All 15 search types are supported (via SearchType enum): GRAPH_COMPLETION, SUMMARIES, CHUNKS, RAG_COMPLETION, TRIPLET_COMPLETION, GRAPH_SUMMARY_COMPLETION, CYPHER, NATURAL_LANGUAGE, GRAPH_COMPLETION_COT, GRAPH_COMPLETION_CONTEXT_EXTENSION, FEELING_LUCKY, FEEDBACK, TEMPORAL, CODING_RULES, CHUNKS_LEXICAL.

recall

Session-first routing: checks session QA history before falling back to graph search.

result = await cognee.recall(
    "What did we discuss?",
    {"session_id": "session-uuid", "scope": "auto"},
)

Memory operations

remember

Composite add + cognify with an optional improvement pass.

await cognee.remember(
    {"type": "text", "text": "…"},
    "my-dataset",
    {"self_improvement": True},
)

memify

Index triplet embeddings from the existing knowledge graph. Enables TripletCompletion search. Idempotent.

await cognee.memify()

remember_entry

Store a single typed memory entry (QA pair, execution trace, or feedback record).

# QA entry
await cognee.remember_entry(
    {"type": "qa", "question": "What?", "answer": "This."},
    "my-dataset",
    "session-uuid",
)

# Trace entry
await cognee.remember_entry(
    {
        "type": "trace",
        "originFunction": "search",
        "status": "ok",
        "memoryQuery": "What?",
    },
    "my-dataset",
    "session-uuid",
)

# Feedback entry
await cognee.remember_entry(
    {"type": "feedback", "qaId": "qa-uuid", "feedbackText": "Accurate.", "feedbackScore": 5},
    "my-dataset",
    "session-uuid",
)

Entry field names are camelCase (the entry dict is passed through verbatim, so snake_case keys are not recognised). Supported entry types:

  • qa: question, answer, context, feedbackText, feedbackScore, usedGraphElementIds (all optional except type).
  • trace: originFunction (required), status, methodParams, methodReturnValue, memoryQuery, memoryContext, errorMessage, generateFeedbackWithLlm.
  • feedback: qaId (required), feedbackText, feedbackScore.

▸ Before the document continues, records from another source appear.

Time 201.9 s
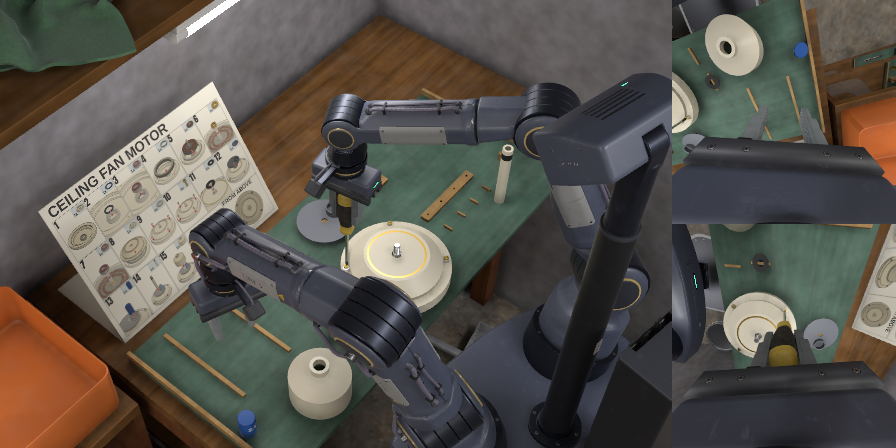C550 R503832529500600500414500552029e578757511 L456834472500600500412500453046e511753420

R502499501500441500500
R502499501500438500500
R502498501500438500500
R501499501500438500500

Unknown type values raise CogneeValidationError. Optional opts dict supports a tenant key.

improve

Run the four-stage session-graph bridge pipeline.

await cognee.improve({
    "dataset_name": "my-dataset",
    "session_ids": ["session-uuid"],
})

Datasets

datasets      = await cognee.datasets.list()
items         = await cognee.datasets.list_data(dataset_id)
has_content   = await cognee.datasets.has(dataset_id)
statuses      = await cognee.datasets.status([id1, id2])

await cognee.datasets.empty(dataset_id)
await cognee.datasets.delete_data(dataset_id, data_id)
await cognee.datasets.delete_all()

Sessions

entries = await cognee.sessions.get("session-uuid", {"last_n": 10})

await cognee.sessions.add_feedback("session-uuid", "qa-uuid", "Great answer!", 5)
await cognee.sessions.delete_feedback("session-uuid", "qa-uuid")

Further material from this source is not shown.